01000 -> 0100 (we remove the trailing zero to get number 4)

So the algorithm to solve the calculus of the previous power of two is:

previousPower := number shr 1

previousPower = number >> 1

(or any other syntax)

Answer 13

This can be done in one line.

int nextLowerPowerOf2 = i <= 0
                        ? 0
                        : ((i & (~i + 1)) == i)
                            ? i >> 1
                            : (1 << (int)Math.Log(i, 2));

result

i    power_of_2
-2    0
-1    0
0    0
1    0
2    1
3    2
4    2
5    4
6    4
7    4
8    4
9    8

Here's a more readable version in c#, with the <=0 guard clause distributed to the utility methods.
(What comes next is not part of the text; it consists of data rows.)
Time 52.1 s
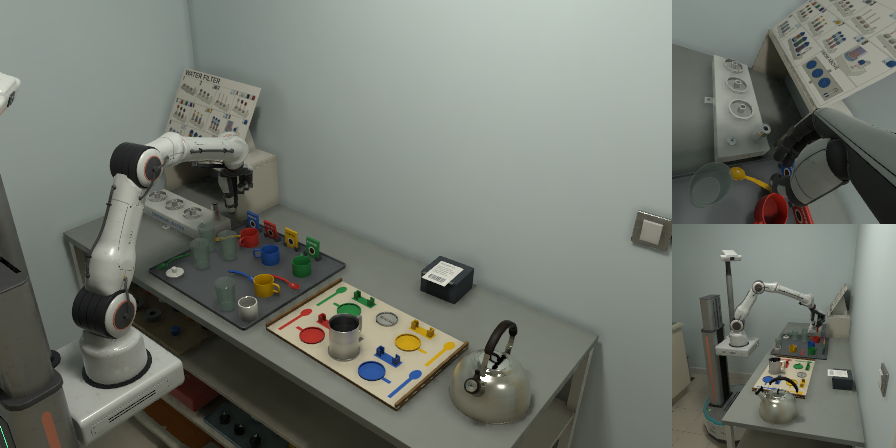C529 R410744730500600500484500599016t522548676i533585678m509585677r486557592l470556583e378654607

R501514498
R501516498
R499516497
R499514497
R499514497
int nextLowerPowerOf2 = IsPowerOfTwo(i) 
    ? i >> 1 // shift it right
    : GetPowerOfTwoLessThanOrEqualTo(i);

public static int GetPowerOfTwoLessThanOrEqualTo(int x)
{
    return (x <= 0 ? 0 : (1 << (int)Math.Log(x, 2)));
}

public static bool IsPowerOfTwo(int x)
{
    return (((x & (~x + 1)) == x) && (x > 0));
}

Answer 14

Below code will find the previous power of 2:

int n = 100;
    n /= 2;//commenting this will gives the next power of 2
    n |= n>>1;
    n |= n>>2;
    n |= n>>4;
    n |= n>>16;

System.out.println(n+1);

Answer 15

This is my current solution to find the next and previous powers of two of any given positive integer n and also a small function to determine if a number is power of two.

This implementation is for Ruby.

class Integer

  def power_of_two?
    (self & (self - 1) == 0)
  end

  def next_power_of_two
    return 1 if self <= 0
    val = self
    val = val - 1
    val = (val >> 1) | val
    val = (val >> 2) | val
    val = (val >> 4) | val
    val = (val >> 8) | val
    val = (val >> 16) | val
    val = (val >> 32) | val if self.class == Bignum
    val = val + 1
  end

  def prev_power_of_two
   return 1 if self <= 0
   val = self
   val = val - 1
   val = (val >> 1) | val
   val = (val >> 2) | val
   val = (val >> 4) | val
   val = (val >> 8) | val
   val = (val >> 16) | val
   val = (val >> 32) | val if self.class == Bignum
   val = val - (val >> 1)
  end
end

Example use:

10.power_of_two? => false
16.power_of_two? => true
10.next_power_of_two => 16
10.prev_power_of_two => 8

For the previous power of two, finding the next and dividing by two is slightly slower than the method above.

I am not sure how it works with Bignums.